産 地
島根県能義郡広瀬市、安来市
特 徴
民芸的な手織絵絣の木綿織物。
山陰の三絵絣(弓ヶ浜絣、倉吉絣、広瀬絣)のひとつで、絵柄が精巧。また、かつて「広瀬の大柄、備後の中柄、久留米の小柄」という評判も得た。
紋様には松竹梅や鶴亀などのめでたい柄が多く、広瀬絣でつくった布団は、嫁入り布団とも、また、死に布団とも呼ばれた。花嫁が嫁入りをする際、広瀬絣でつくった布団を嫁入り道具のひとつとして持参し、初夜に床入りをすませたあと大切に保管して、天寿をまっとうするときにふたたびこれを用いる風習があったためである。

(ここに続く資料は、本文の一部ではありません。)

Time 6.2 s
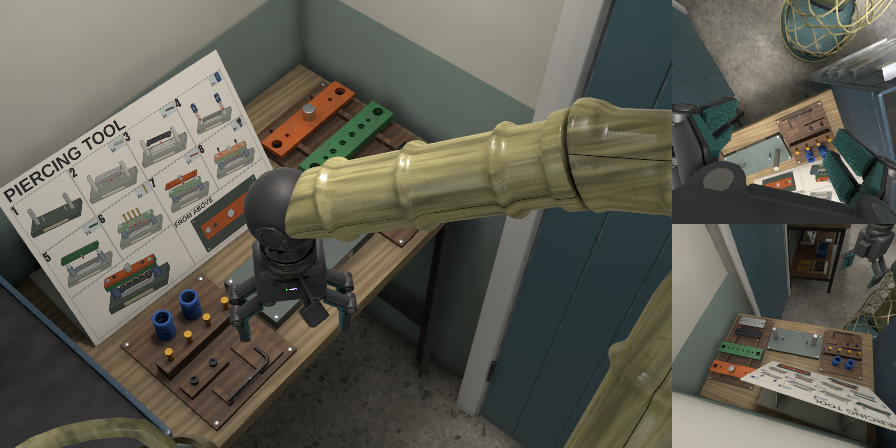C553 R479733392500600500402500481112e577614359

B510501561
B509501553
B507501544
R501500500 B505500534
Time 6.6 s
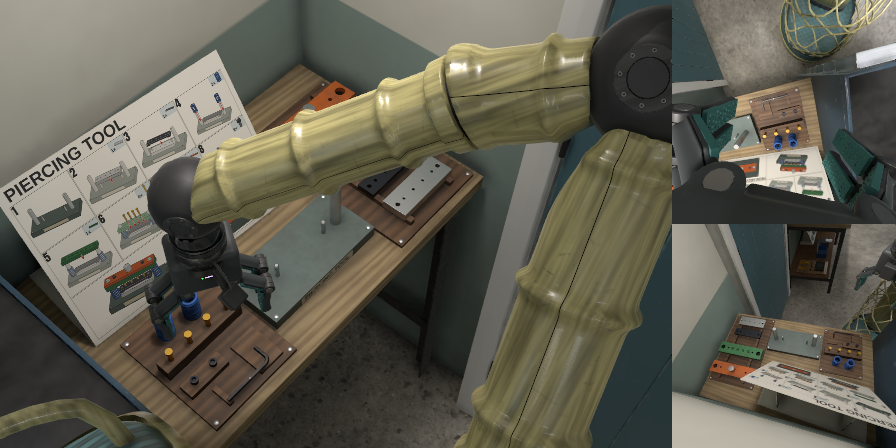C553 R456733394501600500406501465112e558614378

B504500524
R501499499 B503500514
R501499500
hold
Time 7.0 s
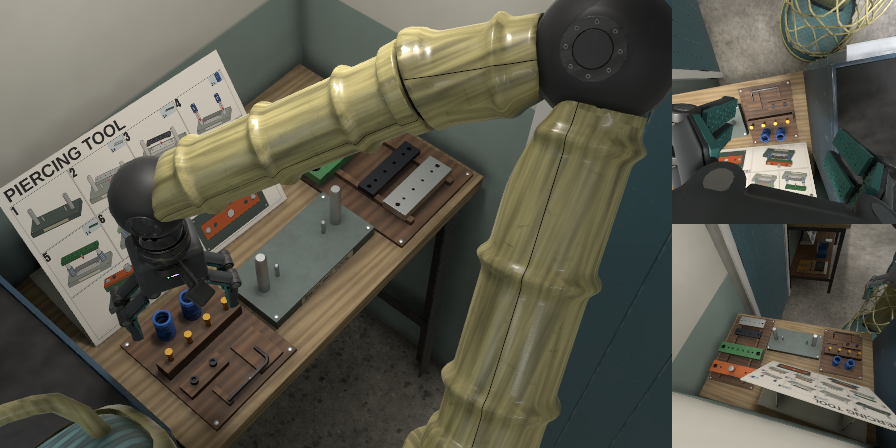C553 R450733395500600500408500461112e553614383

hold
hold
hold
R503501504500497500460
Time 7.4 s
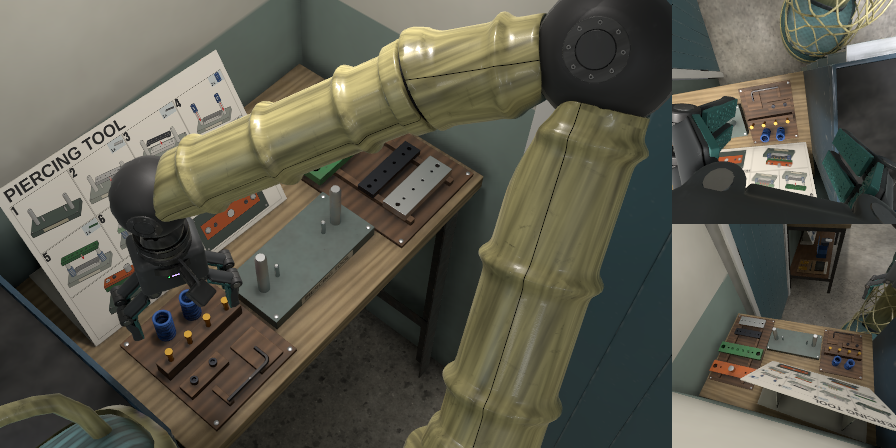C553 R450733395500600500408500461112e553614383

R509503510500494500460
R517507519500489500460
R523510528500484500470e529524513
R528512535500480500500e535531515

絣工程に、ほかには見られない「まかせ」という方法がとられている。
用 途
着尺地、夜具地、座布団地。
変 遷
広瀬絣は、医師の妻、長岡貞子が米子の弓ヶ浜絣の染色、製織の技術を習得し、広瀬で織ったことに始まるといわれる。これが江戸末期の文政年間(一八一八~一八三〇)のことで、その後、広瀬絣は松平藩の保護をうけて発展した。弘化年間(一八四四~一八四八)の前後には、藩お抱えの図案師が大柄の絵絣をデザインし、これが広瀬絣として広く知られるに至った。
明治時代には久留米絣と争うほど盛況で、明治三十年代には量産体制を整えるため、地機から高機へ、手引糸から紡績糸へと変更したが、大正四年の大火、大戦の勃発などで衰退した。
現在、技術保持者の天野氏により復興されつつある。